[M] [F] [preg] How I bred your mother

Maybe it’s the weather. Maybe it’s the phase of the moon. Maybe it’s just the butterfly effect at work. But I can’t sleep. And neither can you. Something is bothering me and you alike. We lay next to each other. Awake as can be. It’s dark outside. The night is silent. We don’t even need to turn the lights on, we’ve been sitting in the dark long enough that we can see each other.

“Quickie?” you say.
“We’re out of condoms, you know” I remind you. We said we’d never have kids. You love your career. I think climate change will kill us all. Kids are not in the cards for us. And you can’t use birth control. So, we’re always religious about condoms. But we’re out.

You think about it for a brief second. “You’ll have to pull out” is your final verdict. That’s the most risk you and I have ever taken. Pulling out! Like savages who aren’t really ready for a kid, but if it happened..
Somehow, you sound so assertive, so persuasive, so right. Common sense be damned. It can’t be bad if it’s voiced with such confidence. “Alright”. I climb on top of you. We make out a bit. I can feel myself grow while our tongues dance against each other. I’m hard. You moan softly as I bite your neck. “I’m wet” your only words, a barely audible whisper.

We all know what’s about to happen. We have been preparing our bodies for it. Like flipping a switch. The kissing, the nibbling. It was all for this very moment. We’ve known each other so long. And this is the first time our bodies meet this way. With no barrier. No impediment. Nothing but my flesh and yours.

God you feel so good. So wet. So tight. We don’t say a word. We pant, we gasp. At each stroke of my cock you let out a deep sigh. Your chest heaving each time my cock reaches deep in you. My breath heavy each time I push back. It’s a dance as old as time. We don’t need words. Your moans and mine are all the conversation the moment takes. Our gestures, our actions, they are deeply intimate, and yet so instinctual, almost mechanical. We are but machines in pursuit of our primal desires, of our ultimate, deepest most secret lusting.

Your tits are full under my hands. They feel heavy already. Maybe a hint of what’s to come. Your hips wider, stronger, as you thrust them against me, our rhythms matching in unison, a perfect choir of pleasure. Mhmmm. Aaahh. Oooh. We whisper almost. All discourse would be redundant.

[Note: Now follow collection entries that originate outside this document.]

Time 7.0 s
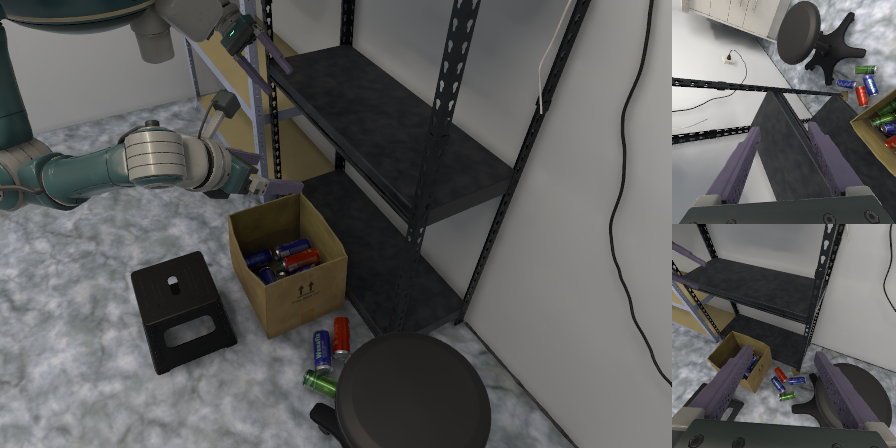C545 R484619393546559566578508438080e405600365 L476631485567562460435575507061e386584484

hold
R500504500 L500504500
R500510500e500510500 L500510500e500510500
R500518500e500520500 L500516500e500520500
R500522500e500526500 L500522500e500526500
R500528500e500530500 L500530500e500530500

We told each other that I would pull out. The time to keep that promise is getting closer and closer. As your eyes meet mine, we stare into each other, and the truth comes out. No, I won’t pull out. No, you don’t want me to.

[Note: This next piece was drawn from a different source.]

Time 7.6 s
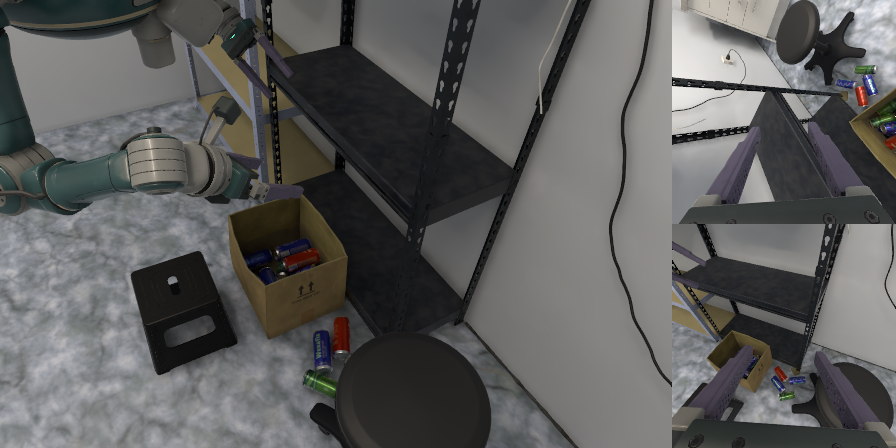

Maybe it’s the weather. Maybe it’s the phase of the moon. You and I want the same thing tonight. We want a baby.
“You know what this means?” you ask
“I do” is all I can respond

This means that we’ll be pregnant. Your belly will swell huge. Your tits will grow. Full of milk. Your hips wide. Your hormones all over the place. A new life will grow inside of you. You will be insatiable. Sexually and otherwise. We’ll fuck every night. I will kiss your belly every night. Caress it. I will lick your nipples, suckle them, eager to taste your milk.

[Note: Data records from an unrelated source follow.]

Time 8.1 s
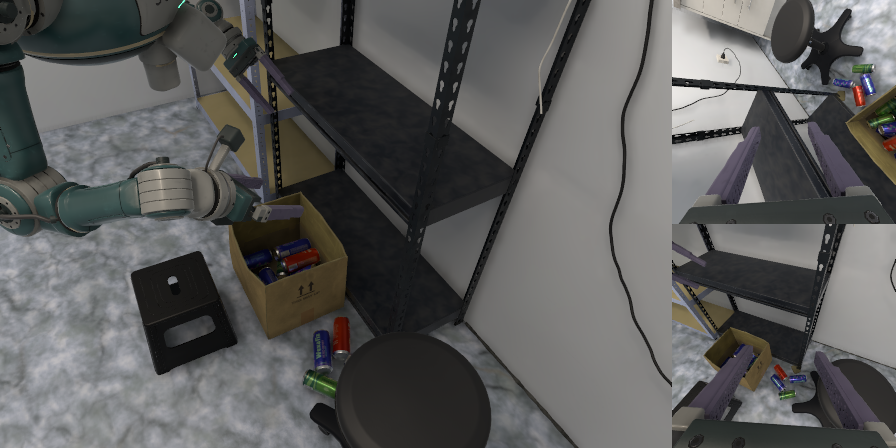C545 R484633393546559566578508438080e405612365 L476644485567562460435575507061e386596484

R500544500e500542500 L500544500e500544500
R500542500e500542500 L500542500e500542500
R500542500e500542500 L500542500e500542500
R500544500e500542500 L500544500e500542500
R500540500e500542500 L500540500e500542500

This means that all our deeply held beliefs have lost. Our primal nature has won. We are but monkeys with spaceships after all. Our biology is demanding its dues. All it took was one night, one night that we ran out of condoms, and the forbidden fruit won. The fruit of unprotected sex. The fruit of risking everything. It feels so good. It feels so right. It feels perfect. It is what nature intended. For me to push deep inside of you once more. For your legs to clutch me, leaving me no escape. There’s no turning back. I can feel it. My hips thrust back, and then forward, my back arched. I pin you against the bed, your eyes and mine staring into each other.

I am cumming. Inside of you. You’re not on the pill. And I’m filling you up. Thick spurt after thick spurt. And to add insult to injury, you’re keeping your legs up high, not letting one single drop go to waste.

What got into us, we’ll never know. But by God, we’re having a baby.